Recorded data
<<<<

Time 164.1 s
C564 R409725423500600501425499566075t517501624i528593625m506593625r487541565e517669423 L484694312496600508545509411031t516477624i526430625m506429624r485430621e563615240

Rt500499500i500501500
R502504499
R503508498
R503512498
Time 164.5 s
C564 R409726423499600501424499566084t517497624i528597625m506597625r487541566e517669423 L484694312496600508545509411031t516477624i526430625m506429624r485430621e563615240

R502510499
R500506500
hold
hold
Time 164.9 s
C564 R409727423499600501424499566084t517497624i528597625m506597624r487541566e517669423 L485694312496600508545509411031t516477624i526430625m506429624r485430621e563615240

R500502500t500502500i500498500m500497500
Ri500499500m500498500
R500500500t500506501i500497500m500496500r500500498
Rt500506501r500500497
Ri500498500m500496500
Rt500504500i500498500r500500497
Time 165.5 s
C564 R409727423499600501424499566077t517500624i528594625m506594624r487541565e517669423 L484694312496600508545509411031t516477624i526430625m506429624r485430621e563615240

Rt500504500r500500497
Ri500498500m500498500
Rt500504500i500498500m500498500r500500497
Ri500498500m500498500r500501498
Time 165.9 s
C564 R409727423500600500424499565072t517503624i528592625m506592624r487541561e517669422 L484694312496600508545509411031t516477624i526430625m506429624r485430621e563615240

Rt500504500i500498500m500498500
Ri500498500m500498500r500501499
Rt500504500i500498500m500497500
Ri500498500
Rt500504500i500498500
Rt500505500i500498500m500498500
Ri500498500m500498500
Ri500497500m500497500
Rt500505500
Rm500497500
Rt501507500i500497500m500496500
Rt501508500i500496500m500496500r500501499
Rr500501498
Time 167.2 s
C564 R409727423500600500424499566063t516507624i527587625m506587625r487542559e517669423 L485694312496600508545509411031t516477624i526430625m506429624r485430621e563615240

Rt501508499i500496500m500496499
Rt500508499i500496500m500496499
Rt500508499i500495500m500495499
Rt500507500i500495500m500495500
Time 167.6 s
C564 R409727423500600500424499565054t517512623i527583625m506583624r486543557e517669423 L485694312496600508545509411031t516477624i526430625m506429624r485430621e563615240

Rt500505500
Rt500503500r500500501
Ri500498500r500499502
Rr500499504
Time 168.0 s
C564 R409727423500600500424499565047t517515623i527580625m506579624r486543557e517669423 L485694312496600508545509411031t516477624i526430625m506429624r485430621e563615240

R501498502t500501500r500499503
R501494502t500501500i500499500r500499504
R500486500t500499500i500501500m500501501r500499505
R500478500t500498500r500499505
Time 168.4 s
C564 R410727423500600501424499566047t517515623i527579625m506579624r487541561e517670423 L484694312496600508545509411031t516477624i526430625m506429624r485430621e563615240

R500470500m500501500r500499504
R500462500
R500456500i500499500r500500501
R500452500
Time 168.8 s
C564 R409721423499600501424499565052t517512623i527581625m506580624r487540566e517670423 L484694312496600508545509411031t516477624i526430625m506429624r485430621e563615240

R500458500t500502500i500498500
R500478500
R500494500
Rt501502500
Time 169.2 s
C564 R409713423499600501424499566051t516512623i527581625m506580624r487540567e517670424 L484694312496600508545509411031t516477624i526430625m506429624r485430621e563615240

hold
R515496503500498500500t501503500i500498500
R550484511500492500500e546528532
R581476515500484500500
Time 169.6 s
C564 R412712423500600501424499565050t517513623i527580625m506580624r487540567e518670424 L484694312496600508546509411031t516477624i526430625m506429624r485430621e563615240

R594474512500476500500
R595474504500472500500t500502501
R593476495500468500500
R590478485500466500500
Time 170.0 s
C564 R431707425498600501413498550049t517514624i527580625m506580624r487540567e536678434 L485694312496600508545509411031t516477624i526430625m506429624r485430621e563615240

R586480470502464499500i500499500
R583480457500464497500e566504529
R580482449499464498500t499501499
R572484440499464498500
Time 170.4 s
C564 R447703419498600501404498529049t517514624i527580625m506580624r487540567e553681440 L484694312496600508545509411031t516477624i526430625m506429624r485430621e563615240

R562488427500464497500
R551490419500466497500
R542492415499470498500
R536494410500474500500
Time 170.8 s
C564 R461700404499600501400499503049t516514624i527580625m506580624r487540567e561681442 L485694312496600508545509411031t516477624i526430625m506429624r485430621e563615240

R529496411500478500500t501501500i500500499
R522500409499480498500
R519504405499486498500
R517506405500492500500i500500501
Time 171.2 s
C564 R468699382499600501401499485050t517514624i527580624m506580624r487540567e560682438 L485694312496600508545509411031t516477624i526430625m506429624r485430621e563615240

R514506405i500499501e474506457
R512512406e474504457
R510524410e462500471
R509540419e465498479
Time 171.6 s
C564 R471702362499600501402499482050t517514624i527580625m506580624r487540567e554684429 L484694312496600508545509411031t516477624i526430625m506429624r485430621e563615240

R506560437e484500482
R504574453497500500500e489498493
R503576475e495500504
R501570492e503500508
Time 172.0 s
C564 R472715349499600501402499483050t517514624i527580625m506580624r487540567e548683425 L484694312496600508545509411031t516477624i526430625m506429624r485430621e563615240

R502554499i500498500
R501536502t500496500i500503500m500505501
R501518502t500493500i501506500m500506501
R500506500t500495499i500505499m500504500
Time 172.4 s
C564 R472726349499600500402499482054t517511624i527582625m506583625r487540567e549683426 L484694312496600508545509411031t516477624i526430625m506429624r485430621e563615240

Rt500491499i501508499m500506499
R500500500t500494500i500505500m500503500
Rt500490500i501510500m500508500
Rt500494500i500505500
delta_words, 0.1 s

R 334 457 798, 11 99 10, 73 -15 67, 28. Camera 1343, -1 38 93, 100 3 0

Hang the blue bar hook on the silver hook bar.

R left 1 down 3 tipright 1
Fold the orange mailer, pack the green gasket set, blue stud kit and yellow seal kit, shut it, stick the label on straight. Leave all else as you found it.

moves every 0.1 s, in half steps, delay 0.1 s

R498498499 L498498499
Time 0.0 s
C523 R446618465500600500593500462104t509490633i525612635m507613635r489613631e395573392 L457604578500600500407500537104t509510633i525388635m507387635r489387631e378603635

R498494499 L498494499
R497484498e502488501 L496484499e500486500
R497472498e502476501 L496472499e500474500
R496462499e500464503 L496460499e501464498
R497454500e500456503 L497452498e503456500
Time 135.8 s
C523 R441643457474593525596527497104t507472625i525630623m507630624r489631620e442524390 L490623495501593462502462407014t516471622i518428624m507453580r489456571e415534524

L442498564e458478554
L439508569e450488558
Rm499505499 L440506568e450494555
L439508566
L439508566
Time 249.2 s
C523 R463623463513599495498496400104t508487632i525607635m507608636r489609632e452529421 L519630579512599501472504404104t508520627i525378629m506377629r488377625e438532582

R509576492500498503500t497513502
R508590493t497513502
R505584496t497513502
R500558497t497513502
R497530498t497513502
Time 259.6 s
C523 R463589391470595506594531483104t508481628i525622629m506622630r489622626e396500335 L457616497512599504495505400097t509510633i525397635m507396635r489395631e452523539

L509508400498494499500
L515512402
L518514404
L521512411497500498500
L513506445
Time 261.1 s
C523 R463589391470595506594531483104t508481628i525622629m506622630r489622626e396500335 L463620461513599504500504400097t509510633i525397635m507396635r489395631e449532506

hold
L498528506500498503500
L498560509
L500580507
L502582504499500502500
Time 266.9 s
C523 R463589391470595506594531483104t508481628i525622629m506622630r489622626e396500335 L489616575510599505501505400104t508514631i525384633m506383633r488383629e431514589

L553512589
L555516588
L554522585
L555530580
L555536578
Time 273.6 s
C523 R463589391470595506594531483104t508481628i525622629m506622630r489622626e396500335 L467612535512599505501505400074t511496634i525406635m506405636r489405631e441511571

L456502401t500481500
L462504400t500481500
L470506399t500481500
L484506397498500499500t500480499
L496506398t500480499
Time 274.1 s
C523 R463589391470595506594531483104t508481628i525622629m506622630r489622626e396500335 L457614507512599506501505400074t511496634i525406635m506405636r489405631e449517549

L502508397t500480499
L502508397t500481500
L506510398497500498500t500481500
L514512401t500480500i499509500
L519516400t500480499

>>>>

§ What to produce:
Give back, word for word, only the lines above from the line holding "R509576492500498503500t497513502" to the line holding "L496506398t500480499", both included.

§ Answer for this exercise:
R509576492500498503500t497513502
R508590493t497513502
R505584496t497513502
R500558497t497513502
R497530498t497513502
Time 259.6 s
C523 R463589391470595506594531483104t508481628i525622629m506622630r489622626e396500335 L457616497512599504495505400097t509510633i525397635m507396635r489395631e452523539

L509508400498494499500
L515512402
L518514404
L521512411497500498500
L513506445
Time 261.1 s
C523 R463589391470595506594531483104t508481628i525622629m506622630r489622626e396500335 L463620461513599504500504400097t509510633i525397635m507396635r489395631e449532506

hold
L498528506500498503500
L498560509
L500580507
L502582504499500502500
Time 266.9 s
C523 R463589391470595506594531483104t508481628i525622629m506622630r489622626e396500335 L489616575510599505501505400104t508514631i525384633m506383633r488383629e431514589

L553512589
L555516588
L554522585
L555530580
L555536578
Time 273.6 s
C523 R463589391470595506594531483104t508481628i525622629m506622630r489622626e396500335 L467612535512599505501505400074t511496634i525406635m506405636r489405631e441511571

L456502401t500481500
L462504400t500481500
L470506399t500481500
L484506397498500499500t500480499
L496506398t500480499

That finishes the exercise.